Paco revint une dizaine de minutes plus tard. Yaretzi allait mieux. Elle se leva et vint à sa rencontre. Carmen les observa. Ils se mirent à l’écart du groupe. Ils s’échangèrent quelques mots sans qu’il la regarde dans les yeux. Il finit par la prendre dans ses bras et l’embrassa avec une grande tendresse.
Yaretzi partit s’isoler un peu et Paco se dirigea vers Carmen. Il s’assit lourdement à côté d’elle et mit la main sur ses yeux. Il prit une grande inspiration.
Il baissa finalement la main sur sa mâchoire. Carmen se rapprocha de lui. Il murmura :
─ Je ne pensais pas que ça arriverait si tôt.
─ Son sursis a été long. On devait s’attendre à ce que ça empire…
─ C’est vraiment de la merde…
Une boule se forma dans la gorge de Carmen. Lors de leur départ à l'aventure, ils se doutaient que ça finirait par arriver. Mais alors que Paco pensait que son état resterait stable encore longtemps, Carmen, elle, ne se faisait pas d’illusion. Elle n’avait jamais entendu parler d’une personne ayant survécu au Souffle de Pierre.
─ Ça fait un an, Paco. Un an qu’elle survit. Ça me fait mal de dire ça, mais peut-être que son corps commence à atteindre sa limite.
Paco fronça les sourcils en fixant un point sur le sol. Il reprit contenance en secouant la tête.
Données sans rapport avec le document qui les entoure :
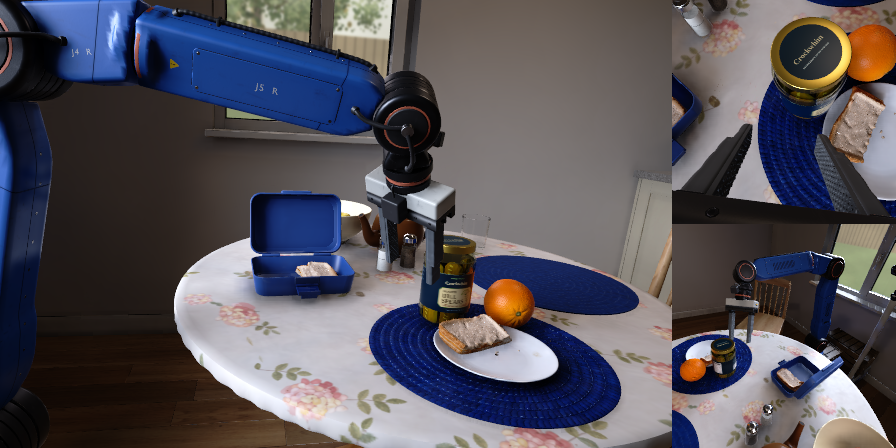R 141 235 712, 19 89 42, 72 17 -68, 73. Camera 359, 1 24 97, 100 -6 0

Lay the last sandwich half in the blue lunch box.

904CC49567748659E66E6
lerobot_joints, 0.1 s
─ Je suis sûr que ce n’est qu’une passe. Ça arrive, lorsqu’on est malade. Elle a un petit coup de mou, ça ira mieux demain ou dans quelques jours.
─ Je ne prendrais pas ce « coup de mou » à la légère, si j’étais toi. On va ralentir le rythme. Et peut-être songer à récupérer des informations sur la meilleure manière d’atténuer sa douleur.
Paco tourna son visage vers elle, contrarié.
─ Je te rappelle que c’est ce que j’ai réussi à faire, atténuer sa douleur. Le Liquéfieur est au point, je ne vois pas pourquoi on chercherait autre chose.
Ça y est. Il se mettait sur la défensive. Dès que ça touchait à Yaretzi, Paco faisait la sourde oreille à toutes les propositions de ses camarades. Carmen jugea bon de ne pas continuer sur le sujet. Elle n’avait pas envie qu’ils se disputent maintenant. Yaretzi n’était pas encore à l’article de la mort, mais il faudrait que Paco réalise, et pas trop tard, que les jours de sa bien-aimée étaient désormais comptés.